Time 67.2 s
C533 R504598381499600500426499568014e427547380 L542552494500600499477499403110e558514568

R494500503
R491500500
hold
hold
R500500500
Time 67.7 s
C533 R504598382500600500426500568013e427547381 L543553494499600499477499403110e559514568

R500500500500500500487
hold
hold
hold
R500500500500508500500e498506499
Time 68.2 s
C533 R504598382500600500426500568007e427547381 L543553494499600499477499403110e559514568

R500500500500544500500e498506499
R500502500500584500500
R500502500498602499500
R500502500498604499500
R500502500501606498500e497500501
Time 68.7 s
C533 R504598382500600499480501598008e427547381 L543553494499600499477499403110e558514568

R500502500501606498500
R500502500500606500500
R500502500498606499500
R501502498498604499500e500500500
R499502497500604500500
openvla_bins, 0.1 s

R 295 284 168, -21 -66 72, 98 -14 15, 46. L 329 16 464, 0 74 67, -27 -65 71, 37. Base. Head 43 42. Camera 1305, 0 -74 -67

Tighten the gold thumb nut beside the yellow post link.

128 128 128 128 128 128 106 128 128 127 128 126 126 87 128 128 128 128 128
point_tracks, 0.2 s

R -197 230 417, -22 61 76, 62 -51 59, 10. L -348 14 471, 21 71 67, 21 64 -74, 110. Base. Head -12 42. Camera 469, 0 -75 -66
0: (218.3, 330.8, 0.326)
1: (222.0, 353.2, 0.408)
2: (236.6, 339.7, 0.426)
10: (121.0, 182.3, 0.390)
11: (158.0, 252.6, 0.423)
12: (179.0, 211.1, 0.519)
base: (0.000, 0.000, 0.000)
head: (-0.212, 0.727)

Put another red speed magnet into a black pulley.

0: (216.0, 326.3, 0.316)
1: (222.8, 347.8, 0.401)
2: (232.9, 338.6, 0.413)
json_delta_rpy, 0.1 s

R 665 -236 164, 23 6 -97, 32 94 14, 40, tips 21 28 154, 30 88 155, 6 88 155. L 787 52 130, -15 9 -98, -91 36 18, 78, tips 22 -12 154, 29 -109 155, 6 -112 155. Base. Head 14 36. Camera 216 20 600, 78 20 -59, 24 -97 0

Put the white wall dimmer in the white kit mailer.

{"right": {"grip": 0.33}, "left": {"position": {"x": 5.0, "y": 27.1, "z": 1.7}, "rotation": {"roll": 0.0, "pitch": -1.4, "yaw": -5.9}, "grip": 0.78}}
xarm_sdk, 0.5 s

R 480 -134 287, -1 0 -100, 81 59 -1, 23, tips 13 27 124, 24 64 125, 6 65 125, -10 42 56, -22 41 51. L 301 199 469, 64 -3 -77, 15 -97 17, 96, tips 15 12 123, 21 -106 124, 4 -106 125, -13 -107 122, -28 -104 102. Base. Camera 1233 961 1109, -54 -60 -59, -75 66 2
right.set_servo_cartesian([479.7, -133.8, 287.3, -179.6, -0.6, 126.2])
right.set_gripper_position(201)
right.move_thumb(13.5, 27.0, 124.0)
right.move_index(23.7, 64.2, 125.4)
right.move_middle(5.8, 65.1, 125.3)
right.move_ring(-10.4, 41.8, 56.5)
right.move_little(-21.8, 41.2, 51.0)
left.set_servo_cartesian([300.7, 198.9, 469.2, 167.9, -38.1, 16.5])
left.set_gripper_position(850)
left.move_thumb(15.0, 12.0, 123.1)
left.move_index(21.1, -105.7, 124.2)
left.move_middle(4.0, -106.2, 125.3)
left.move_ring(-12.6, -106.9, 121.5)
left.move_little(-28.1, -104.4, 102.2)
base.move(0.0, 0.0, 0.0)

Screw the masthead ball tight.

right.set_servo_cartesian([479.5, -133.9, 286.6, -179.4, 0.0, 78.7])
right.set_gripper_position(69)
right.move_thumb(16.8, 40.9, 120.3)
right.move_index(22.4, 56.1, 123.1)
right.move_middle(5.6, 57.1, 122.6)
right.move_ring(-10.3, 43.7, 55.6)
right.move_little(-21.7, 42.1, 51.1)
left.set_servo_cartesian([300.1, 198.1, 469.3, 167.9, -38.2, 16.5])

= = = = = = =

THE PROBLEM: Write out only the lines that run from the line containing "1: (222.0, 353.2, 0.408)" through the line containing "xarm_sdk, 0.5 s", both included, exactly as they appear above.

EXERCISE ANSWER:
1: (222.0, 353.2, 0.408)
2: (236.6, 339.7, 0.426)
10: (121.0, 182.3, 0.390)
11: (158.0, 252.6, 0.423)
12: (179.0, 211.1, 0.519)
base: (0.000, 0.000, 0.000)
head: (-0.212, 0.727)

Put another red speed magnet into a black pulley.

0: (216.0, 326.3, 0.316)
1: (222.8, 347.8, 0.401)
2: (232.9, 338.6, 0.413)
json_delta_rpy, 0.1 s

R 665 -236 164, 23 6 -97, 32 94 14, 40, tips 21 28 154, 30 88 155, 6 88 155. L 787 52 130, -15 9 -98, -91 36 18, 78, tips 22 -12 154, 29 -109 155, 6 -112 155. Base. Head 14 36. Camera 216 20 600, 78 20 -59, 24 -97 0

Put the white wall dimmer in the white kit mailer.

{"right": {"grip": 0.33}, "left": {"position": {"x": 5.0, "y": 27.1, "z": 1.7}, "rotation": {"roll": 0.0, "pitch": -1.4, "yaw": -5.9}, "grip": 0.78}}
xarm_sdk, 0.5 s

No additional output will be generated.